In David Ian Lee’s Sleeper, one of the characters, Bobby Goffin, leaves his hospital consulting in the U.S. behind to take a job building roads in Afghanistan, a job he believes will be very safe.
A stand-out statement from the article – “More civilian contractors working for American companies than American soldiers died in Afghanistan last year for the first time during the war.” What follows is a pretty shocking list of statistics, including the fact that “at least 430 employees of American contractors were reported killed in Afghanistan” and “according to the Labor Department’s statistics, 1,777 American contractors in Afghanistan were injured or wounded seriously.” And we don’t even know the real numbers, because these private companies aren’t required to reveal all the details.
We’ve spent a lot of time reading about the history of the Afghanistan-Pakistan chaos and studying the most current events and policies with respect to our recent actions in the region. Even so, it’s hard not to view it with detachment, the events being so far away, and there being so many months since Afghanistan has been a nightly part of the news cycle. But there’s nothing like a front page headline to make it so much more visceral and immediate.
Read the NY Times stories online here:
Risks of Afghan War Shift From Soldiers to Contractors
In Afghanistan, a Soviet Past Lies in Ruins
See Sleeper starting February 16.
An Interview with David Ian Lee
Theatre blogger (and actor/playwright) Zack Calhoun recently interviewed David Ian Lee on his Visible Soul blog. You should stop by there to read all of it, but here’s a highlight. (And there’s David with his son, Beckett, over to the left.)
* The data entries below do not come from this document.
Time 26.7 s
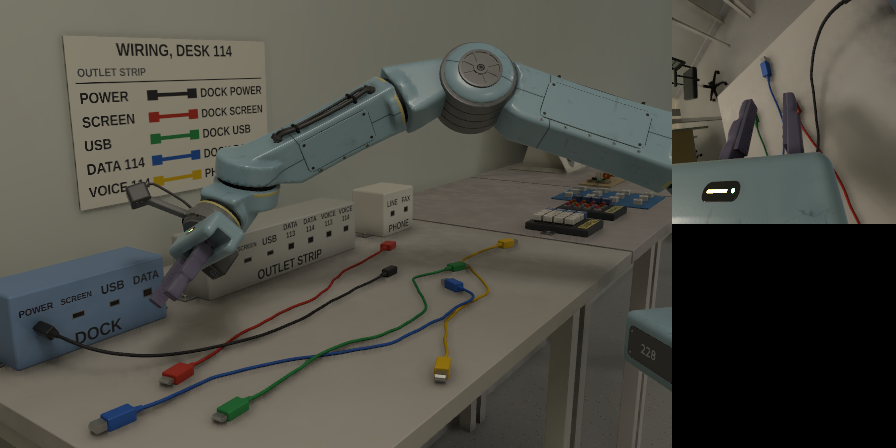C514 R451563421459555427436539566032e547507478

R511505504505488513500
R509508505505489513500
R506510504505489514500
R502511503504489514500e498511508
How did you get started in theatre? What made you decide it was time to start writing plays?
When I was six years old, I visited New York, where my uncle was stage managing Cats at the Winter Garden; I remember sitting in the booth, touring the backstage area, and visiting the chorus girls’ dressing room… I grew up in Southern California, and started acting in community theatre and school plays, and at some point segued to semi-pro work and film and television. Assuming an actor’s lifestyle to be impractical – yet unable to imagine what I’d otherwise enjoy – I turned down several theatre scholarships and instead enrolled at a community college, only to later transfer to the University of Arizona’s Professional Actor Training Program. I thought I’d land back in L.A., yet when it came time to showcase I had leads in New York, and made the big move after an internship with the Milwaukee Rep in 2001.
Growing up, I wrote lots of short stories, and in junior high I made the local paper after I penned a novel. I briefly considered a career in journalism, but for one reason or another I stopped writing in my teens, and didn’t come back to it for almost a decade. Then, in 2007, after living abroad for many months, I returned to the U.S. to find acting work even harder to come by than it already had been; I couldn’t get arrested! Frustrated, I met in the spring with combat guru Rick Sordelet – a friend and mentor – who suggested I write my own material. At the same time, I found myself increasingly aggravated with what I viewed as our country’s astounding sense of apathy, misapplied rage, and willful ignorance post-9/11. After meeting with Rick, I booked a venue, then went home and began work on The Latchkey Pool, which was staged a month later. I then collaborated with a friend who had worked on the 19th floor of WTC 2, and we put up our play Liberty & Joe DiMaggio that September. In the five years since, I’ve just kept on plunkin’; in his very kind preface to the anthologized version of my play Sleeper, Mac Rogers described this phenomenon as the “unbottling” of stories I’d not told for so long.
PLEASE NOTE: In the interview, David mentions visiting Columbus in August, but we have since moved the show to February.